Economy to be stable despite headwinds
At a key meeting on July 31, the Political Bureau of the Communist Party of China Central Committee signaled that in the second half of this year, China would focus more on keeping the economy stable amid external uncertainties.
China's macroeconomy, however, may face some downward pressure in the second half of 2018. The core factors impeding domestic private investment growth have not been completely eliminated. High housing prices and mortgage are still restraining the growth of household consumption. And the hidden financial dangers could be exposed owing to deleveraging and strengthening of financial supervision.
Among the major external risks are the declining growth rates in major developed economies, increasing financial risks in emerging economies and the uncertainties of global trade policies. And these external risks, combined with the internal risks, could affect the Chinese economy.
But because of China's macroeconomic adjustment and deepening reform and opening-up, macroeconomic operations are likely to remain stable.
In the first half of the year, China's GDP growth rate stayed in the medium to high range－between 6.7 percent and 6.9 percent. Among the major economies, China's actual economic growth was second only to India's. And thanks to the continuous fall in its unemployment rate, China's job market remained stable. In fact, in the first five months of the year, China achieved more than half of its new annual urban employment goal.
The macroeconomy showed positive changes in many aspects. First, the industrial structure is moving closer to the optimum level, and by continuing to grow at a high rate, the tertiary industry played an even greater role in maintaining a medium-to-high GDP growth rate and creating jobs. In the manufacturing sector, the high-tech and equipment manufacturing industries maintained a relatively high growth rate. Some service industries, such as those providing special services, grew faster than average. But the growth of some service industries, such as the financial and real estate industries, slowed down.
Second, the overall demand structure has become more reasonable and stable. The final consumption expenditure played a bigger role in GDP growth, and household consumption upgrading continued.
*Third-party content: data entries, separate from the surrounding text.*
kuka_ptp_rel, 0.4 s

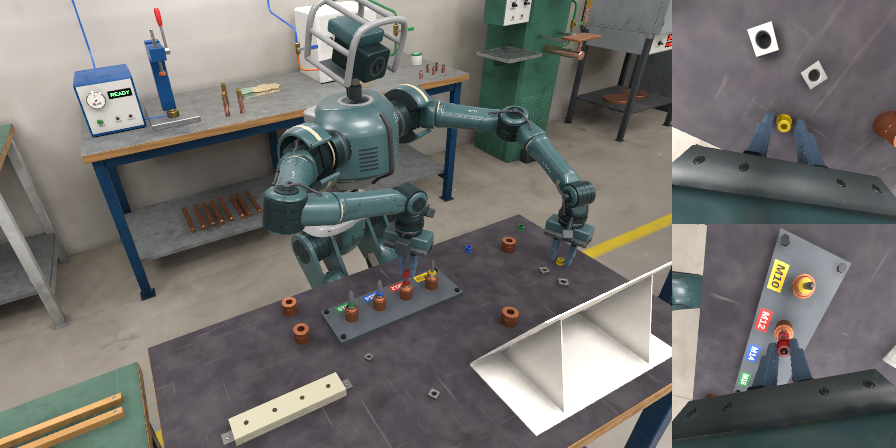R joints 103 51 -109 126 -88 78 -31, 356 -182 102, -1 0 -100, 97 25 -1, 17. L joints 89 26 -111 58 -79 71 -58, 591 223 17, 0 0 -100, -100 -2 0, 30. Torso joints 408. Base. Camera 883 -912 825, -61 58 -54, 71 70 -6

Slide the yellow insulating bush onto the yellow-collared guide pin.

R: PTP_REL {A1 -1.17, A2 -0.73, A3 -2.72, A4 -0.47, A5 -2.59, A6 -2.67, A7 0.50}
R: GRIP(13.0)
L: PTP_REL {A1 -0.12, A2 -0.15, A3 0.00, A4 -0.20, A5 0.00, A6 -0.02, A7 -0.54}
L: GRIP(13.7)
Expenditure on medical care and other services, and consumption of daily use commodities grew at rates higher than average, with online sales of services growing faster than online sales of commodities.
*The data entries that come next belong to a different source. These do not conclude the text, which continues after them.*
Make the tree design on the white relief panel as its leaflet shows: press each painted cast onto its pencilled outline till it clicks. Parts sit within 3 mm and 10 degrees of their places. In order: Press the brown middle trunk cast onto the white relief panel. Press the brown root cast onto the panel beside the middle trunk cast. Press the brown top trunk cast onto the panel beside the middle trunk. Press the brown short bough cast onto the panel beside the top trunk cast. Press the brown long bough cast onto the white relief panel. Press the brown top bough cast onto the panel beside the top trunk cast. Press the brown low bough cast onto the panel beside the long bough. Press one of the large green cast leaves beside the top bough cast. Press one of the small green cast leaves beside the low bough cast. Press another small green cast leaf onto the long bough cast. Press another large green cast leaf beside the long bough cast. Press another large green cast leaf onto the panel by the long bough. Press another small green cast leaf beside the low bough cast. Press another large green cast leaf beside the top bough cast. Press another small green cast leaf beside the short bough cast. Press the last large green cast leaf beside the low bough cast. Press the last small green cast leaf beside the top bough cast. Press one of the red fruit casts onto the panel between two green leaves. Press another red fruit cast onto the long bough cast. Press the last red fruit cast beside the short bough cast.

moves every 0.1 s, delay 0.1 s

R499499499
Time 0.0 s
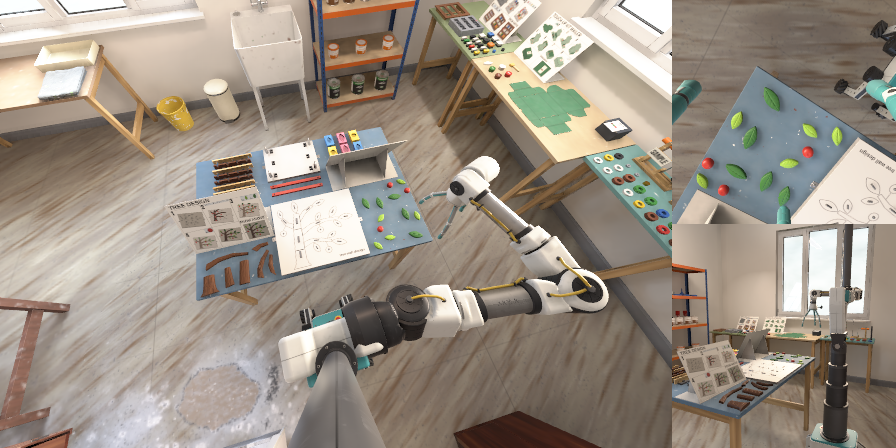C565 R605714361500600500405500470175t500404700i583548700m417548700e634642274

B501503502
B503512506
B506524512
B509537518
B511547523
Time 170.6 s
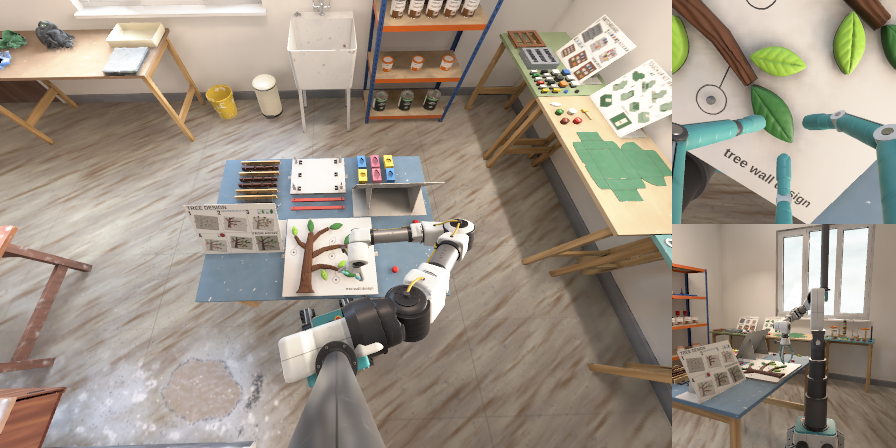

All these reflect the vibrant development of the new economy, as well as Chinese people's upgrading consumption structure. Besides, the dependence of fixed investments on policies reduced, with the overall fixed investment growth declining sharply but private fixed investment growing at a faster pace.
Third, China's foreign trade structure has continuously improved. Factoring out the impact of the foreign exchange rate, the trade in goods grew steadily. And China's dependence on foreign market demand declined.
Fourth, at the micro level, incomes and profits of enterprises in general grew at a high pace, and their production cost gradually reduced.
Although China's macroeconomy grew steadily, the growth rate of people's actual income and fixed investment declined, and industrial enterprises didn't perform as well as expected. And the service trade deficit in fields such as tourism and transportation grew at a faster pace, as many consumers had to travel abroad to meet their demands for certain products and services which domestic suppliers could not effectively provide.
The July 31 meeting also said fiscal policy should play a bigger role in expanding domestic demand and structural adjustments, while vowing to control the flow of monetary supply and keep liquidity at a reasonable level.
These measures will likely inject new impetus into China's economy in the second half. But to maintain stable growth, the authorities should do more to reduce the tax burden of enterprises, and ensure the real economy gets enough financing. For that, however, the authorities have to conduct structural deleveraging, strengthen financial supervision, expedite supply-side structural reform, encourage private investment and household consumption, improve the approval system for foreign investments, expand and upgrade the domestic market, and take measures to ensure foreign and domestic financial risks don't combine to pose a big threat to China's economy.
The author is a researcher at the National Academy of Development and Strategy, and professor of economics, Renmin University of China.